С внезапной ясностью ей открылось то, что она ощущала уже давно. Она влюбилась в Атеа с первого взгляда, его мана взяла ее в плен и затуманила разум. И все же то, что он говорил, казалось немыслимым.

Охваченная смятением, Эмили едва нашлась, что ответить:

— Ты не можешь жениться на мне, ведь по вашим понятиям я простая женщина!

— Ты белая женщина, а это все меняет. И потом если я скажу, что ты знатного рода, мне не смогут не поверить.

Положив весла, он взял девушку за руки. Ладони Атеа были удивительно теплыми, в их прикосновении ощущалась надежность, в его глазах виднелся настойчивый блеск. Эмили не могла поверить, что ее робкие, трогательные, безнадежные мечты воплощаются в реальность с диковинной силой, сносящей и сметающей все на своем пути.

— Ты будешь моей, Эмалаи!

Она смутилась.

— Атеа! У нас это происходит не так. Сначала ты должен спросить моего согласия.

Он с готовностью кивнул.

— Ты хочешь стать моей женой?

Эмили печально улыбнулась.

— Даже если и да, то, по-моему, это невозможно. Мы из разных миров, ты не признаешь нашей веры.

— Я могу притвориться, — невозмутимо промолвил Атеа.

— Нехорошо обманывать тех, кто вещает от имени Господа!

— Гораздо хуже обманывать самих себя.

Они плыли всю ночь. Утро встретило их приятной прохладой, а день — печным жаром. Эмили подумала, что без зонта и шляпки ей грозят солнечные ожоги. Да и воды было не так уж много. Палящее солнце сделало ее вялой, и она не могла думать даже об отце, который наверняка сходил с ума от тревоги.

Эмили легла на дно лодки и, не отрываясь, смотрела на темный силуэт Атеа, четко выделявшийся на фоне залитого ослепительным светом пространства. Всецело положившись на волю судьбы, она не спрашивала, ни сколько времени им еще плыть, ни каким он видит их будущее.


Между тем, обнаружив исчезновение дочери, Рене впал в панику. Он сразу догадался, что это Эмили освободила Атеа, и был уверен в том, что полинезиец силой увез девушку с собой. Он бросился к Лоа, который был мрачнее тучи: нарушение табу вело к жестокой каре и к большой беде.

Вождь на-ики наотрез отказался дать Рене людей, которые сопроводили бы его на Хива-Оа, и француз пребывал в полнейшем отчаянии.

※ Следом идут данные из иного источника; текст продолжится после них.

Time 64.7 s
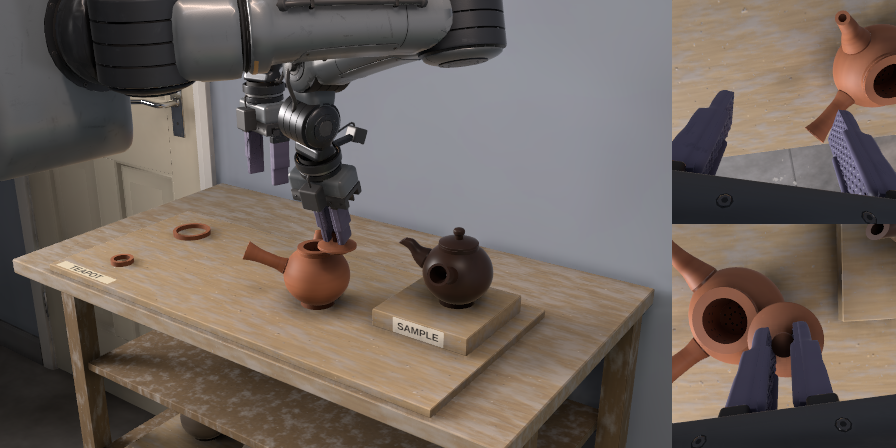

Он явился в хижину Моаны, чтобы забрать вещи Эмили. Туземка молча наблюдала за тем, как Рене шарит в сундучке дрожащими руками и бормочет, что ему во что бы то ни стало надо попасть на Хива-Оа.

— Не туда, — вдруг произнесла девушка, — на Нуку-Хива.

Рене обернулся.

— Почему?

— Тебе не вызволить Эмалаи без помощи белых людей. Если Атеа решил взять твою дочь себе, просто так он ее не отпустит.

— Как я доберусь до Нуку-Хива, если Лоа отказывается дать мне сопровождающих даже до Хива-Оа!

Сделав шаг вперед, Моана коснулась его плеча.

— Я поплыву с тобой.

— Ты женщина! Тебе не провести судно через волны и рифы!

— На самом деле я многое умею, — веско произнесла Моана. — Но я возьму с собой одного из младших братьев. Он не откажется мне помочь.